Then things like allowing execution of arbitrary code in images, another case of MS fucking up in a truly astonishing way - how the hell do things like that end up as anything other than SF novel plot points in a large corporation that is supposed to be competantly managed?
Blame C, zero-terminated strings and strcpy(). That you can copy a string into a buffer that can't hold it with no sanity checking is a disaster waiting to happen. Same that you read beyond the buffer waiting forever for a terminating \0 that'll never happen. Because you don't have objects you don't have sanity checks, even with the "safe" versions you have to make sure to pass the same buffer size twice. No doubt there's code like this where you haven't defined the size through a constant:
char *dst[512]; // used to be 1024
strncopy( dst, src, 1024 ):
"High level" programming languages don't let you do that. There's no way to read from a QFile to a QByteArray in Qt/C++ that can cause a buffer overflow. There's no way to read from "beyond the end" of a QByteArray unless you deliberately get the internal pointer and use that directly, all the functions are safe.

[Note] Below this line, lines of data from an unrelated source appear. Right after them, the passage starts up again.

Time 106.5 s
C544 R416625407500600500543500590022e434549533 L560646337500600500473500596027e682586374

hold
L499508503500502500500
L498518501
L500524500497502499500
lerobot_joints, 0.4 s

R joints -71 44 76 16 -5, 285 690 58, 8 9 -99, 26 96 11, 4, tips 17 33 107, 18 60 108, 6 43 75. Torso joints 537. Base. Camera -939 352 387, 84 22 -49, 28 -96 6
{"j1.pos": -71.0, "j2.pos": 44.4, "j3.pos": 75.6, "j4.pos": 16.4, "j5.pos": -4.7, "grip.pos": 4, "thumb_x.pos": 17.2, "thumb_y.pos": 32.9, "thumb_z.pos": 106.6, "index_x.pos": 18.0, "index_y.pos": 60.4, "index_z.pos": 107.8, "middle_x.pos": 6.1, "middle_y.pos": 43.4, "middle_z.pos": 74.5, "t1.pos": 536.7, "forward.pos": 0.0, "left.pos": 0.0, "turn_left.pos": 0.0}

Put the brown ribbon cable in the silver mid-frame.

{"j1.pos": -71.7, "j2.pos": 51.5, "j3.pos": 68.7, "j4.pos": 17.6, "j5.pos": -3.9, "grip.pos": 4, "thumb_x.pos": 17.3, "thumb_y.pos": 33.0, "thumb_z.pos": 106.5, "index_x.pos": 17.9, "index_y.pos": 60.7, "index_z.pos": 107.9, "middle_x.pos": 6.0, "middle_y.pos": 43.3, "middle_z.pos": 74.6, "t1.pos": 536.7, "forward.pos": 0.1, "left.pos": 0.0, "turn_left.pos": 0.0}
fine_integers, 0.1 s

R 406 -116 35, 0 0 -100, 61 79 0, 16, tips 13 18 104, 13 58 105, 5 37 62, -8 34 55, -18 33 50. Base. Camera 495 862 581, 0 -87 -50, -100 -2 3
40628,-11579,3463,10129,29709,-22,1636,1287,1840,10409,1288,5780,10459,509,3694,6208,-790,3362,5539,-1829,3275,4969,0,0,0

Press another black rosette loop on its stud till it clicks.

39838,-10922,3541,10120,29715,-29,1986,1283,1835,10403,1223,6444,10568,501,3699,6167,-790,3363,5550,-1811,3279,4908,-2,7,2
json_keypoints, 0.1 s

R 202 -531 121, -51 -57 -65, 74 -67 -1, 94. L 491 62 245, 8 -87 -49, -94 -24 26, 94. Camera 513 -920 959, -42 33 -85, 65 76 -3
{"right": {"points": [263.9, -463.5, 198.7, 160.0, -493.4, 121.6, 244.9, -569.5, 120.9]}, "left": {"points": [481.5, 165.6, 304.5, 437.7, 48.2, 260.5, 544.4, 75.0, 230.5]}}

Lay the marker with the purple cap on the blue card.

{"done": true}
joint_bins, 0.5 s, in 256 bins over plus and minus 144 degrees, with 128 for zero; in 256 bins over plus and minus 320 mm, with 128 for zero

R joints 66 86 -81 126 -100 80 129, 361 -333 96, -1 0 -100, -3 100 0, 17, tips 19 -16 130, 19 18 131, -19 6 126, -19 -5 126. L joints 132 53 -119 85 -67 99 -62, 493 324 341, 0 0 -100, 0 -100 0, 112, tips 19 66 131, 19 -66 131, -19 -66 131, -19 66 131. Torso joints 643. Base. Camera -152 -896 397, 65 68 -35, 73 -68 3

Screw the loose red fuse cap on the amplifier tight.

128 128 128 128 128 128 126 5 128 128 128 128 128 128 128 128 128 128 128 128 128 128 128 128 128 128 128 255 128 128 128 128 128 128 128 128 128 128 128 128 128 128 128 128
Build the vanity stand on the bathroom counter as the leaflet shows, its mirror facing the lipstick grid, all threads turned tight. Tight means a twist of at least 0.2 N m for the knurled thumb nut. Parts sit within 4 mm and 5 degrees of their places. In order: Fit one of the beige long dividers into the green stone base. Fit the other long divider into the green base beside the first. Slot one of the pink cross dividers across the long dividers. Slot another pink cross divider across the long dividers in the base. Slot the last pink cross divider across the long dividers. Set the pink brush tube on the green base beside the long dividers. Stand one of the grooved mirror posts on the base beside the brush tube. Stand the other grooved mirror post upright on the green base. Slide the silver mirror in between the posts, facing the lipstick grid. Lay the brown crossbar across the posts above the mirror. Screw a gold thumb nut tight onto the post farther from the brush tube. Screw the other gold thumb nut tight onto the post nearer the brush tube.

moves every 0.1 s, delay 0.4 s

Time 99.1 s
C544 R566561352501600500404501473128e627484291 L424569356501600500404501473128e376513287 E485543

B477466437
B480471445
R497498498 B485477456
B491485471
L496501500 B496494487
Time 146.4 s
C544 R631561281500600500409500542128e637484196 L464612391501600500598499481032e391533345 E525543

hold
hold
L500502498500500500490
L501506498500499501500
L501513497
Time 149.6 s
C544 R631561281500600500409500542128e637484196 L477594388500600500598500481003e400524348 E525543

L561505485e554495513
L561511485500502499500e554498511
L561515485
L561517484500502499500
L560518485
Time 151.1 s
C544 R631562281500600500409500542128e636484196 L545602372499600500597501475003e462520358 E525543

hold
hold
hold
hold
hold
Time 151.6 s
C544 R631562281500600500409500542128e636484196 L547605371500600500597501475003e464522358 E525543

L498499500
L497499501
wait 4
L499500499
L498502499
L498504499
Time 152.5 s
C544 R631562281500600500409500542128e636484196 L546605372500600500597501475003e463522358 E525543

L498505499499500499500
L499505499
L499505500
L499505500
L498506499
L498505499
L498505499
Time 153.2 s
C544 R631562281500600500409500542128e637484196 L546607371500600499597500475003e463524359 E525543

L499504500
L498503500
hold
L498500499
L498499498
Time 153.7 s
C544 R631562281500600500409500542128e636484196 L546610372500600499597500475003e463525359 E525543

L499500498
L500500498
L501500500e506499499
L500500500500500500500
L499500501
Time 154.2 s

The C model is that everything is really little boxes in memory that you can store bits and bytes in and the rest is interpretation. You can do stuff like this with no casts or converts:
int a = 5;
char *b = &a;
b = "abcd";
// value of a is now something entirely different
I know there's a very few low-level, high performance scenarios where this may be useful. But I'd say for >95% of developers, >95% of the time it's only an easy way to shoot yourself in the foot.